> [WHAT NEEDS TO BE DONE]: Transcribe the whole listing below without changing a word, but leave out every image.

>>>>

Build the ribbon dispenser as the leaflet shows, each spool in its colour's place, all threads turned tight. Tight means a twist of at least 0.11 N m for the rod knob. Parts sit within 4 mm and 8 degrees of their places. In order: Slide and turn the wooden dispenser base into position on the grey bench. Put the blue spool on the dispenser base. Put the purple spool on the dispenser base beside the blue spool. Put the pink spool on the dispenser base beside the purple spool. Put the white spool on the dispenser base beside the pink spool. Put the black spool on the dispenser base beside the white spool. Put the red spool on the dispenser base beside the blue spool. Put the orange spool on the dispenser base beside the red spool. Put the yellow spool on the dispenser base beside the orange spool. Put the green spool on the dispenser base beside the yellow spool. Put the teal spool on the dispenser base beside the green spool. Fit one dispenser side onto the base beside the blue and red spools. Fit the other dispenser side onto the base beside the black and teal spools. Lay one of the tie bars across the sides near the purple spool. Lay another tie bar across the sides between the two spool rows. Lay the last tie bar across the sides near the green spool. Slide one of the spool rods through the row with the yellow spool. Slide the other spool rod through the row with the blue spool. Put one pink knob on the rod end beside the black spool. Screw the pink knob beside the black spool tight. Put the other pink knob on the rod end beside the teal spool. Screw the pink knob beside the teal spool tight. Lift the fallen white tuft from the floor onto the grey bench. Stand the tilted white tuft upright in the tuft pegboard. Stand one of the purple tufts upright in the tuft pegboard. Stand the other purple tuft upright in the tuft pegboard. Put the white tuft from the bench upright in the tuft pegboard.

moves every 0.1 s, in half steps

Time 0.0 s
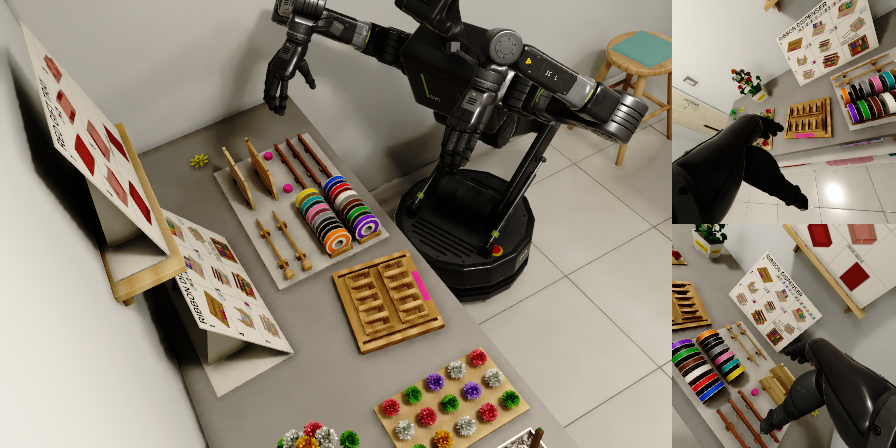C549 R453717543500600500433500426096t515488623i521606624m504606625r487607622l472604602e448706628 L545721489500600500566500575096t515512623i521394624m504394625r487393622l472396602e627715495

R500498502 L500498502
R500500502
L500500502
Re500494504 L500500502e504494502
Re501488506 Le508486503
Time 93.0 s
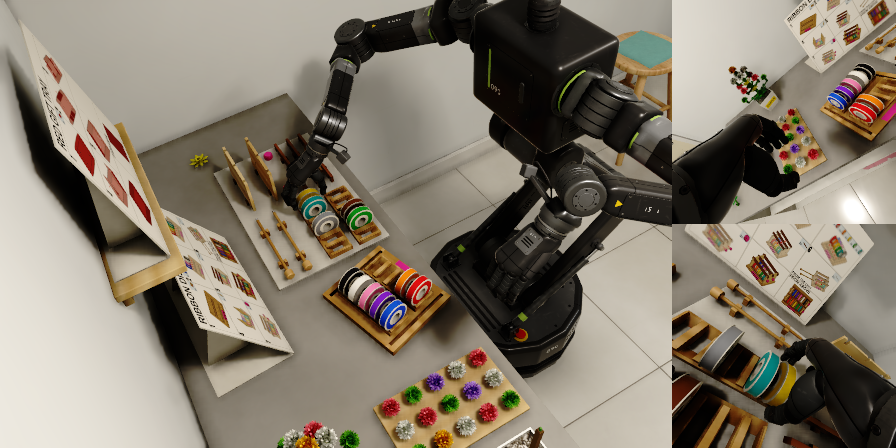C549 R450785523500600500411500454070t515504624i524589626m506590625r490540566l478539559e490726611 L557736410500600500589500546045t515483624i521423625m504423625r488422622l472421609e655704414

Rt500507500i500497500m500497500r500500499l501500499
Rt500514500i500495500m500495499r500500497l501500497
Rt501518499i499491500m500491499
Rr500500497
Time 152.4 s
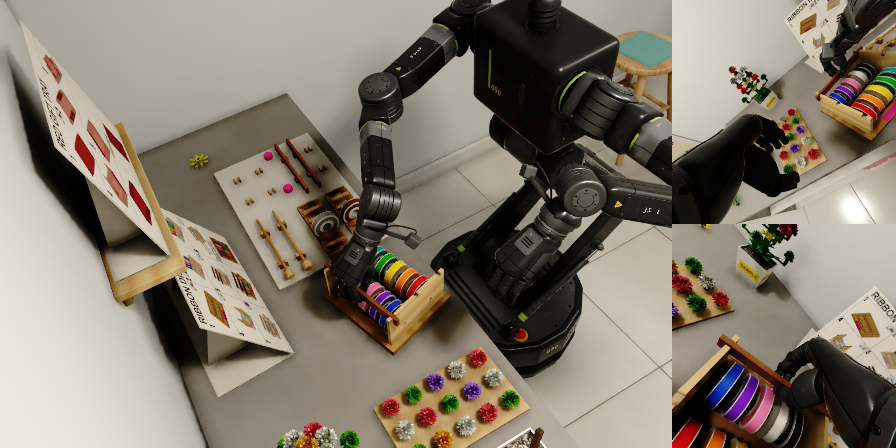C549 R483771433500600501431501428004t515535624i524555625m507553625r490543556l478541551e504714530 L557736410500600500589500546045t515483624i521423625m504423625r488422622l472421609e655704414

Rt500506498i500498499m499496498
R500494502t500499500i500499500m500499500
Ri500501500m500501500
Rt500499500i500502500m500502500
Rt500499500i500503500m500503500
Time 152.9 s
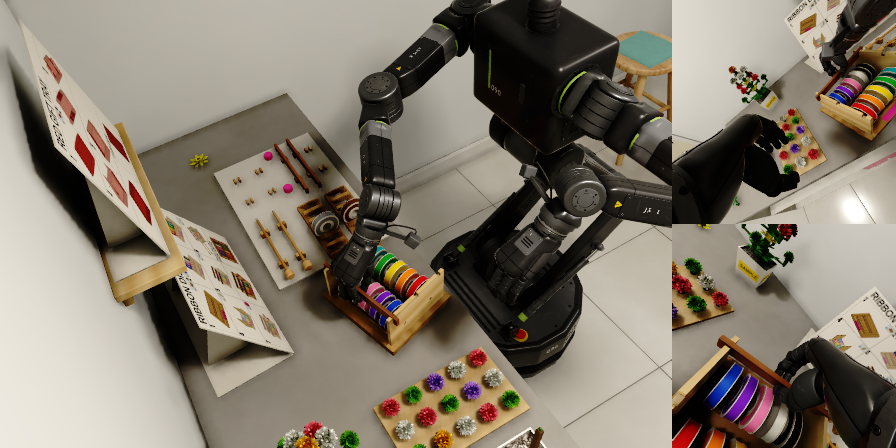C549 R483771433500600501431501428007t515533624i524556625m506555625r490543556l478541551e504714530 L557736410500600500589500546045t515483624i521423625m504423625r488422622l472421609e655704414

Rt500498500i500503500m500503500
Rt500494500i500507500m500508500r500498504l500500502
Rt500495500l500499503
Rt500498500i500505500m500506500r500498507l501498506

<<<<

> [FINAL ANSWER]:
Build the ribbon dispenser as the leaflet shows, each spool in its colour's place, all threads turned tight. Tight means a twist of at least 0.11 N m for the rod knob. Parts sit within 4 mm and 8 degrees of their places. In order: Slide and turn the wooden dispenser base into position on the grey bench. Put the blue spool on the dispenser base. Put the purple spool on the dispenser base beside the blue spool. Put the pink spool on the dispenser base beside the purple spool. Put the white spool on the dispenser base beside the pink spool. Put the black spool on the dispenser base beside the white spool. Put the red spool on the dispenser base beside the blue spool. Put the orange spool on the dispenser base beside the red spool. Put the yellow spool on the dispenser base beside the orange spool. Put the green spool on the dispenser base beside the yellow spool. Put the teal spool on the dispenser base beside the green spool. Fit one dispenser side onto the base beside the blue and red spools. Fit the other dispenser side onto the base beside the black and teal spools. Lay one of the tie bars across the sides near the purple spool. Lay another tie bar across the sides between the two spool rows. Lay the last tie bar across the sides near the green spool. Slide one of the spool rods through the row with the yellow spool. Slide the other spool rod through the row with the blue spool. Put one pink knob on the rod end beside the black spool. Screw the pink knob beside the black spool tight. Put the other pink knob on the rod end beside the teal spool. Screw the pink knob beside the teal spool tight. Lift the fallen white tuft from the floor onto the grey bench. Stand the tilted white tuft upright in the tuft pegboard. Stand one of the purple tufts upright in the tuft pegboard. Stand the other purple tuft upright in the tuft pegboard. Put the white tuft from the bench upright in the tuft pegboard.

moves every 0.1 s, in half steps

Time 0.0 s
C549 R453717543500600500433500426096t515488623i521606624m504606625r487607622l472604602e448706628 L545721489500600500566500575096t515512623i521394624m504394625r487393622l472396602e627715495

R500498502 L500498502
R500500502
L500500502
Re500494504 L500500502e504494502
Re501488506 Le508486503
Time 93.0 s
C549 R450785523500600500411500454070t515504624i524589626m506590625r490540566l478539559e490726611 L557736410500600500589500546045t515483624i521423625m504423625r488422622l472421609e655704414

Rt500507500i500497500m500497500r500500499l501500499
Rt500514500i500495500m500495499r500500497l501500497
Rt501518499i499491500m500491499
Rr500500497
Time 152.4 s
C549 R483771433500600501431501428004t515535624i524555625m507553625r490543556l478541551e504714530 L557736410500600500589500546045t515483624i521423625m504423625r488422622l472421609e655704414

Rt500506498i500498499m499496498
R500494502t500499500i500499500m500499500
Ri500501500m500501500
Rt500499500i500502500m500502500
Rt500499500i500503500m500503500
Time 152.9 s
C549 R483771433500600501431501428007t515533624i524556625m506555625r490543556l478541551e504714530 L557736410500600500589500546045t515483624i521423625m504423625r488422622l472421609e655704414

Rt500498500i500503500m500503500
Rt500494500i500507500m500508500r500498504l500500502
Rt500495500l500499503
Rt500498500i500505500m500506500r500498507l501498506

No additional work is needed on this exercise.